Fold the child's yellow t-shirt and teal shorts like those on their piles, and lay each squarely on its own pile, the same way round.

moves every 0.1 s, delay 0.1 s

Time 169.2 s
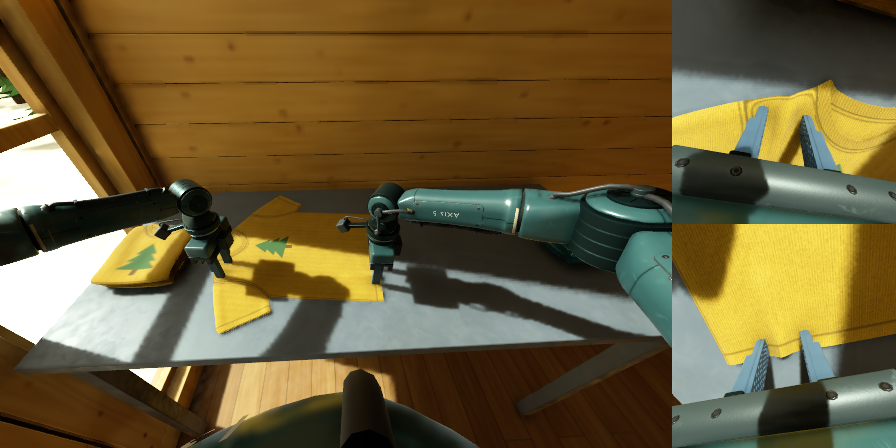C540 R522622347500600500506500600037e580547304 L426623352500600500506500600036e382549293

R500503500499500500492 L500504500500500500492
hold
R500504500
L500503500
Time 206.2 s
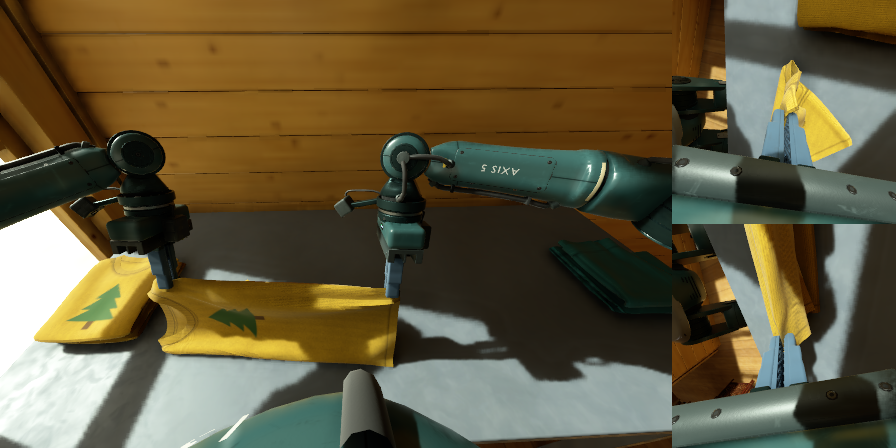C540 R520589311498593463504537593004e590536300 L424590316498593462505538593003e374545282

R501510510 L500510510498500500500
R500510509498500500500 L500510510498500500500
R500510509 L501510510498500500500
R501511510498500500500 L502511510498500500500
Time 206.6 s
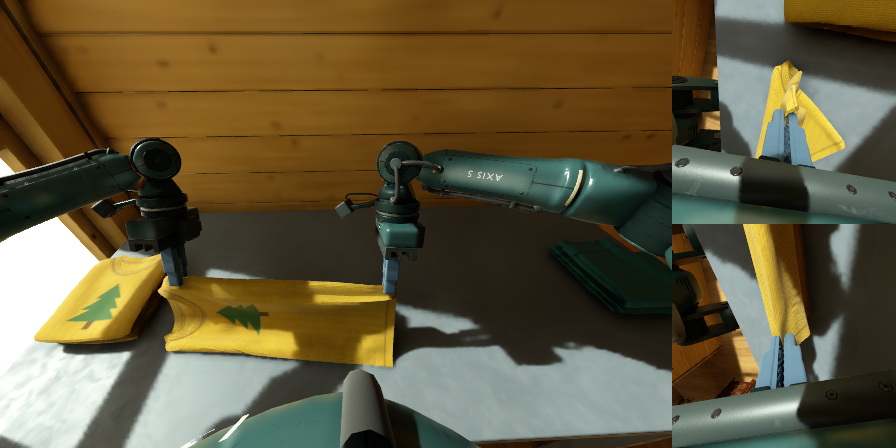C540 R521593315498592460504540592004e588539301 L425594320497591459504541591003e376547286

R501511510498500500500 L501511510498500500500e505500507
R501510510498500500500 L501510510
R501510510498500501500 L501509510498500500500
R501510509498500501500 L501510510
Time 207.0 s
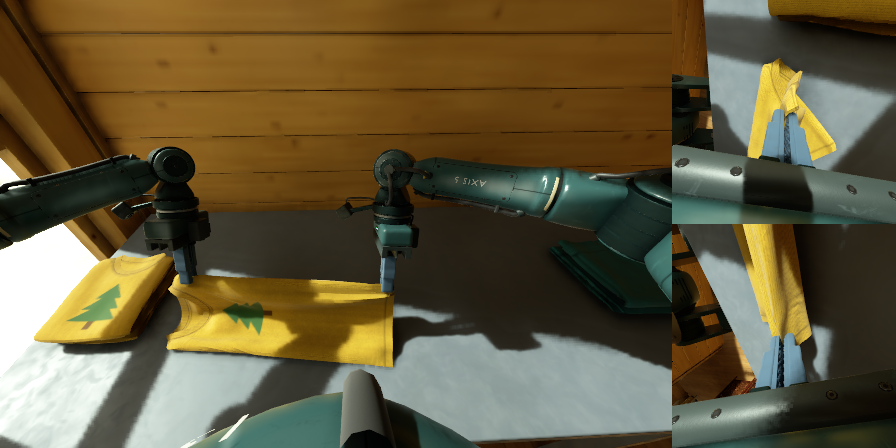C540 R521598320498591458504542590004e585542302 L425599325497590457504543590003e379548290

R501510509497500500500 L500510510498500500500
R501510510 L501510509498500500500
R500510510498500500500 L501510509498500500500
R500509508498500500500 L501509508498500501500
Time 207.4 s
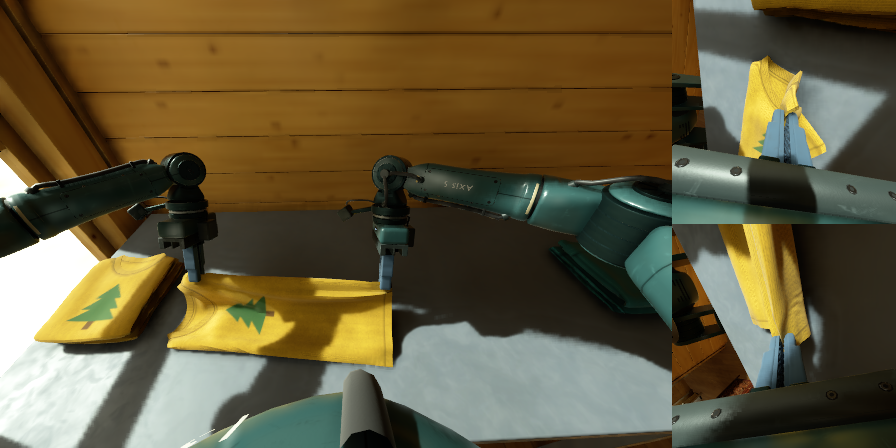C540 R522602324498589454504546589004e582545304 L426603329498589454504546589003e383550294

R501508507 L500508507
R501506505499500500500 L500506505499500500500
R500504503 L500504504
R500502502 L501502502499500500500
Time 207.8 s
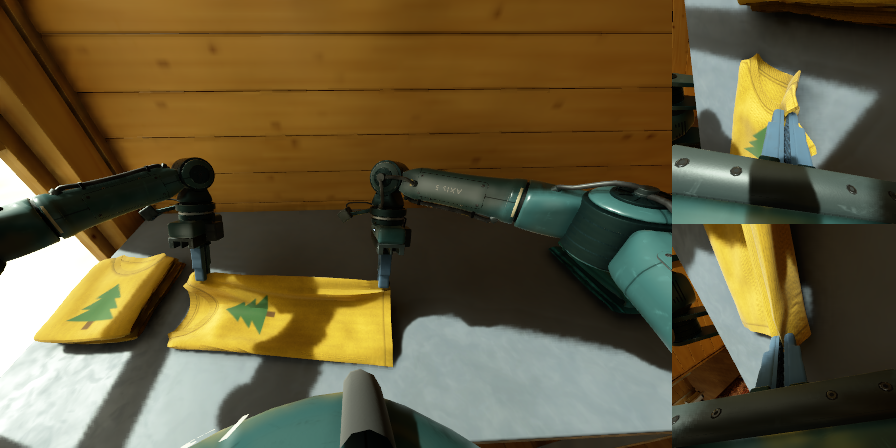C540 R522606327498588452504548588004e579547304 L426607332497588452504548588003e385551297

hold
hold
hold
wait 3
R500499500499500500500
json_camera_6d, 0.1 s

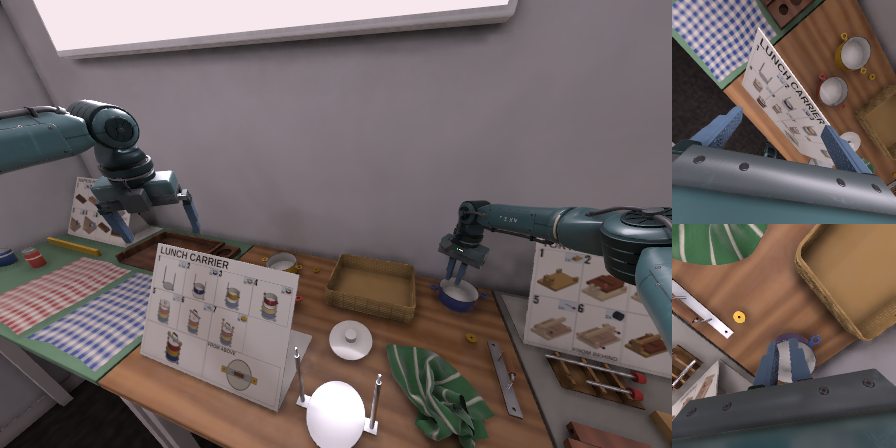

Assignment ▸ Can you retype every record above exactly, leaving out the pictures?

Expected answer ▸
Fold the child's yellow t-shirt and teal shorts like those on their piles, and lay each squarely on its own pile, the same way round.

moves every 0.1 s, delay 0.1 s

Time 169.2 s
C540 R522622347500600500506500600037e580547304 L426623352500600500506500600036e382549293

R500503500499500500492 L500504500500500500492
hold
R500504500
L500503500
Time 206.2 s
C540 R520589311498593463504537593004e590536300 L424590316498593462505538593003e374545282

R501510510 L500510510498500500500
R500510509498500500500 L500510510498500500500
R500510509 L501510510498500500500
R501511510498500500500 L502511510498500500500
Time 206.6 s
C540 R521593315498592460504540592004e588539301 L425594320497591459504541591003e376547286

R501511510498500500500 L501511510498500500500e505500507
R501510510498500500500 L501510510
R501510510498500501500 L501509510498500500500
R501510509498500501500 L501510510
Time 207.0 s
C540 R521598320498591458504542590004e585542302 L425599325497590457504543590003e379548290

R501510509497500500500 L500510510498500500500
R501510510 L501510509498500500500
R500510510498500500500 L501510509498500500500
R500509508498500500500 L501509508498500501500
Time 207.4 s
C540 R522602324498589454504546589004e582545304 L426603329498589454504546589003e383550294

R501508507 L500508507
R501506505499500500500 L500506505499500500500
R500504503 L500504504
R500502502 L501502502499500500500
Time 207.8 s
C540 R522606327498588452504548588004e579547304 L426607332497588452504548588003e385551297

hold
hold
hold
wait 3
R500499500499500500500
json_camera_6d, 0.1 s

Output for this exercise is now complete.